Many oral agents have been tested as single or combination therapy of visceral leishmaniasis (21). Ketoconazole, itraconazole, fluconazole, terbinafine and metronidazole were found to be ineffective. Miltefosine blocks the proliferation of Leishmania and alters phospholipid and sterol composition. At 100 mg/day (2.5 mg/kg/day), for 21 to 28 days, it was effective for both untreated and antimony-resistant patients with visceral leishmaniasis (22). Although conventional amphotericin B is an alternative first-line treatment, amphotericin B lipid formulation has a better tolerability and can be used for short-course treatment (23,24). However, there are no reports of large case series of experience with lipid amphotericin B in these patients.

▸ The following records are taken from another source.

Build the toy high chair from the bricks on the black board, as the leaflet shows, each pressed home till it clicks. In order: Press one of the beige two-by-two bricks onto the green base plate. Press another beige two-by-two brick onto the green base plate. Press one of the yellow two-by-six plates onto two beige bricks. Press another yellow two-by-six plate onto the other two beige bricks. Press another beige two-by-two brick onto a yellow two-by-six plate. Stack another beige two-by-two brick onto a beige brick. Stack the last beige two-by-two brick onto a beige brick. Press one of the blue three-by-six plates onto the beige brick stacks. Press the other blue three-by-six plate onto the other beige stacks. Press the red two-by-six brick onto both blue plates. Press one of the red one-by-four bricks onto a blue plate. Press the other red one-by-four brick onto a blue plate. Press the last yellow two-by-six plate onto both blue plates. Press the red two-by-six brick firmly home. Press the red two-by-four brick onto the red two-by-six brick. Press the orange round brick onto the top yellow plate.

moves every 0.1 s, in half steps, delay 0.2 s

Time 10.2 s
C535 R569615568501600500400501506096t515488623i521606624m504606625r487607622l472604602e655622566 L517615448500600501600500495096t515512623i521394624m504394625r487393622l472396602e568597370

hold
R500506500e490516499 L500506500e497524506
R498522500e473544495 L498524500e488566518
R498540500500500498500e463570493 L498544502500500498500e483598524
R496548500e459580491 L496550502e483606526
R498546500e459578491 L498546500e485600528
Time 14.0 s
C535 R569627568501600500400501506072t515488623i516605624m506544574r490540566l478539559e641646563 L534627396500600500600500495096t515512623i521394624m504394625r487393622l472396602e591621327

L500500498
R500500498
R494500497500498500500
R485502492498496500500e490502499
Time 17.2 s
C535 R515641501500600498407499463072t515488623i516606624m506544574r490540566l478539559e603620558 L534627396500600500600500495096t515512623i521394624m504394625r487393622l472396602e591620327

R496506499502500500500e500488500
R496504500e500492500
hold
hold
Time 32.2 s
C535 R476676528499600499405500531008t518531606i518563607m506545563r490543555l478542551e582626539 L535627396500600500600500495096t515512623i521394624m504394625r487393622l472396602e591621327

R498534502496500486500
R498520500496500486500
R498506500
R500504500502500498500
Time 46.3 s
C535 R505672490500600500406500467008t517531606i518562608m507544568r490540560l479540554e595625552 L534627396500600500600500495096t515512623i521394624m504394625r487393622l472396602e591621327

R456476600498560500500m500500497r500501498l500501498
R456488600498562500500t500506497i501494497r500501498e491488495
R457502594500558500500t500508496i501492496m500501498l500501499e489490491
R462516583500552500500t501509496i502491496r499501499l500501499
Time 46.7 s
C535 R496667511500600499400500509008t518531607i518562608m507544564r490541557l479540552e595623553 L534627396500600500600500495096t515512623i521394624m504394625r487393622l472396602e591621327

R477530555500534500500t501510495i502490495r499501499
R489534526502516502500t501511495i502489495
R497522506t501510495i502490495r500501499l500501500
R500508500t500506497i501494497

At present, there is no role for primary prophylaxis against Leishmania infection in HIV-infected patients. The best accepted approach for secondary prophylaxis is the monthly administration of 20 mg/kg sodium stibogluconate intravenously or intramuscularly. Aternatives include intravenously pentamidine every three or four weeks, liposomal amphotericin B every two weeks, or oral allopurinol and itraconazole (9,25). Leishmania secondary prophylaxis is withdrawn with CD4 of counts 2x109/L, because relapses are not encountered with higher CD4 counts (26). Despite reports of high rates of failure or relapse in HIV patients with visceral leishmaniasis, our patient had an excellent clinical response to amphotericin B and suppressive doses of itraconazole.
CONCLUSION
Because the incidence of HIV increases in areas in which Leishmania species are endemic, visceral leishmaniasis is being recognized more frequently as an opportunistic infection in patients with AIDS. Therefore, the diagnosis of visceral leishmaniasis should be considered in immunocompetent and immunocompromised patients living or returning from endemic areas with systemic illness and multiorgan involvement. In addition to classical methods for diagnosing leishmaniasis, such as microscopy and culture, PCR detection and identification of Leishmania species in body fluids are important diagnostic tools that should be considered by clinicians evaluating patients from endemic areas of visceral leishmaniasis.